Implementation#

Utilities#

We will also use NumPy to create various input ranges and Matplotlib to visualize various functions:

import sys
from pathlib import Path
parent_dir = str(Path().resolve().parent)
sys.path.append(parent_dir)

import random
import warnings

import matplotlib.pyplot as plt
import numpy as np
import scipy.stats as stats

warnings.filterwarnings("ignore", category=DeprecationWarning)
%matplotlib inline

from utils import seed_all
seed_all(42)
Using Seed Number 42
# create a true population of 1000 people with equal heights across 1-10cm
true_population = np.arange(1, 11, 1).repeat(100)

Both are the same but it is to differentiate between true and empirical.

def true_pmf(x: float, population: np.ndarray) -> float:
    """PMF of the true population: map X(\S) to a probability.
    
    Note:
        The PMF is completely determined if we know the true distribution.
    """
    return np.sum(population == x) / len(population)
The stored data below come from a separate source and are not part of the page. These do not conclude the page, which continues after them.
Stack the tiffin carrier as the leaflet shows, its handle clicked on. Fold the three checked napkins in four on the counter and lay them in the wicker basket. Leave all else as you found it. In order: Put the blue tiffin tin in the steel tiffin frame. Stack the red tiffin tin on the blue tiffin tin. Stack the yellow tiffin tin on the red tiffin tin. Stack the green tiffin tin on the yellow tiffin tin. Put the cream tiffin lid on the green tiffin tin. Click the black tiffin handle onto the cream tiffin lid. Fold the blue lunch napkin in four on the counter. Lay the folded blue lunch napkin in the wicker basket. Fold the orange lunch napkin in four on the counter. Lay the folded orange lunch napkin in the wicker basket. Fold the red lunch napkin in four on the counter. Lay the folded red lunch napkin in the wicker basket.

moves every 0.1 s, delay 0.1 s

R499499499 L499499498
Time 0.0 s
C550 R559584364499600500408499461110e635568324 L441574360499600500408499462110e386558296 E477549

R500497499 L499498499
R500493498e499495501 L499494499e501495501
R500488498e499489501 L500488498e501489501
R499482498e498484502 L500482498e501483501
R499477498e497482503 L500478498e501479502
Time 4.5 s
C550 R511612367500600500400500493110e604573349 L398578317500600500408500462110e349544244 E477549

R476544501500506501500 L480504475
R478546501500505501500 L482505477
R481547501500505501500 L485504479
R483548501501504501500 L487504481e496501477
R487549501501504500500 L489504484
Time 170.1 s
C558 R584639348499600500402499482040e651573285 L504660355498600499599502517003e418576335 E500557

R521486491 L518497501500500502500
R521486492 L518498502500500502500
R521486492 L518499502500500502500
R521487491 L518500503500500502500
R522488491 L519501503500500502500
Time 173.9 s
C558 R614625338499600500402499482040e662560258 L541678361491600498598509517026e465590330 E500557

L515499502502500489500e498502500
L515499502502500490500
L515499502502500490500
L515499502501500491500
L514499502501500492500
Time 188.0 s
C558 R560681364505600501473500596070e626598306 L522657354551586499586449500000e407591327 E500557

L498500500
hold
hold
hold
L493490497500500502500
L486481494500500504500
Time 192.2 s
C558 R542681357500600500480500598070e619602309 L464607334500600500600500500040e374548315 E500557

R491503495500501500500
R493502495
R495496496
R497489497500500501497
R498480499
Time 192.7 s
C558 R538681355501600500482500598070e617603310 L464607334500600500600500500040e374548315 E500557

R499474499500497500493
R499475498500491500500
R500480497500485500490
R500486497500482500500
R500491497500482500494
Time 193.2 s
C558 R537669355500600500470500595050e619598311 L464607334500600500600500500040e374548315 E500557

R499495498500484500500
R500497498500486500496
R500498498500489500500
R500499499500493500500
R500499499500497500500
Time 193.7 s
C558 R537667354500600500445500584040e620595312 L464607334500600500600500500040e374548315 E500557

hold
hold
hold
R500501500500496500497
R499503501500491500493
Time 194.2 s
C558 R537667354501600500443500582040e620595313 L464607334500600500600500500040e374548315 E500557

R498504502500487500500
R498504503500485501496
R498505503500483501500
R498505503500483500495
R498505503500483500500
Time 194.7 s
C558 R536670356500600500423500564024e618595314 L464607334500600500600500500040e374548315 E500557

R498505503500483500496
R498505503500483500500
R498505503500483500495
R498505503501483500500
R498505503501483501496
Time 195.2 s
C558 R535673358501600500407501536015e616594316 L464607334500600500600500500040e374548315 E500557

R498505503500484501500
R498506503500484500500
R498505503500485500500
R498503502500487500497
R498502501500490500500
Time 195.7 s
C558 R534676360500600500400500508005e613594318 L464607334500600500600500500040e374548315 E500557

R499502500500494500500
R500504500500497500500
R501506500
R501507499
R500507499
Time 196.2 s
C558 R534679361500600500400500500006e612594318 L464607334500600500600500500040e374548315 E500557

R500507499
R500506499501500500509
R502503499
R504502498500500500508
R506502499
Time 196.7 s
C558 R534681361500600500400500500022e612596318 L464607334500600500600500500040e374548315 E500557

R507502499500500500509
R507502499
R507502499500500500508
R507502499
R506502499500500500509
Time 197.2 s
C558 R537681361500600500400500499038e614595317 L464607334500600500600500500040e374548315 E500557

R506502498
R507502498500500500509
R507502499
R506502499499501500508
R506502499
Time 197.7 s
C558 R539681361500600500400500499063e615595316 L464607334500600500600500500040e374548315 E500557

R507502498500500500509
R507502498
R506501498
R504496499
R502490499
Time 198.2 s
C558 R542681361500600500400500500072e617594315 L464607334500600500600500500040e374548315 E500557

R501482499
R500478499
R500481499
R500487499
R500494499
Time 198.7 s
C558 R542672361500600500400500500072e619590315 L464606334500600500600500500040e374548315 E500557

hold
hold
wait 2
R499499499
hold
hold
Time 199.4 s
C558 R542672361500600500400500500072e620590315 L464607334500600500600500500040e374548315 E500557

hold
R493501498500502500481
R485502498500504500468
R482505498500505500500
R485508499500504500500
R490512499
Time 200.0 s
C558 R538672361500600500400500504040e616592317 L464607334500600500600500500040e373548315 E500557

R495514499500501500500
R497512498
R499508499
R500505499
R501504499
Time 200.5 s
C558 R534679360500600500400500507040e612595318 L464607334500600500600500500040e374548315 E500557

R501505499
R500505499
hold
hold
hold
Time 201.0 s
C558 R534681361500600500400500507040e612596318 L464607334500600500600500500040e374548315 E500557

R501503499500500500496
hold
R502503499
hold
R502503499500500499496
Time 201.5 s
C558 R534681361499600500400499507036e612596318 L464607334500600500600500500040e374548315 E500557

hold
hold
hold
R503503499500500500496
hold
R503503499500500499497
def empirical_pmf(x: float, sample: np.ndarray):
    """Empirical distribution of the sample."""
    return np.sum(sample == x) / len(sample)
# 1. What is the probability of selecting a person of height 1cm?
print(f"P(X=1) = {true_pmf(1, true_population)}")
P(X=1) = 0.1

The Setup#

Let the true population be defined as a total of \(1000\) people. We imagine that \(1000\) is all the people in the world/universe.

Amongst the 1000 people, 100 people is of height 1cm, 100 people is of height 2cm, 100 people is of height 3cm, this holds true for all heights from 1cm to 10cm. We will assume that there are only 10 distinct heights that people can be. Thus, this is a discrete distribution.

Let the experiment be a triplet \(\pspace\), this experiment is the action of randomly selecting a person from the true population.

Since our problem is about the height of the person, it is reasonable to define our sample space to be \(\Omega = \{1,2,3,4,5,6,7,8,9,10\}\), where each element of the sample space is the outcome of the experiment. Note that our sample space is discrete and there are only 10 distinct outcomes.

Now suppose I want to answer a few simple questions about the experiment. For example, I want to know

  1. What is the probability of selecting a person of height 1cm?

  2. What is the probability of selecting a person that is taller than 5cm (i.e. height 6cm, 7cm, 8cm, 9cm, 10cm)?

  3. What is the mean height of the true population (expected value)?

With that, we will need to define a random variable \(X\) and let \(X\) be the height of a randomly selected person from the true population.

In Definition 14, \(X\) is a function \(X: \Omega \rightarrow \mathbb{R}\) which maps an outcome \(\xi \in \S\) to a real number \(X(\xi) \in \R\). This is needed if your outcomes are not numerical. We first check if there is a need to define a new mapping from \(\Omega\) to \(\mathbb{R}\). It turns out that we can just use the identity mapping since the sample space \(\Omega\) is already a subset of \(\mathbb{R}\), and are just numbers. With that, \(X(\S)\) is \(\{1,2,3,4,5,6,7,8,9,10\}\).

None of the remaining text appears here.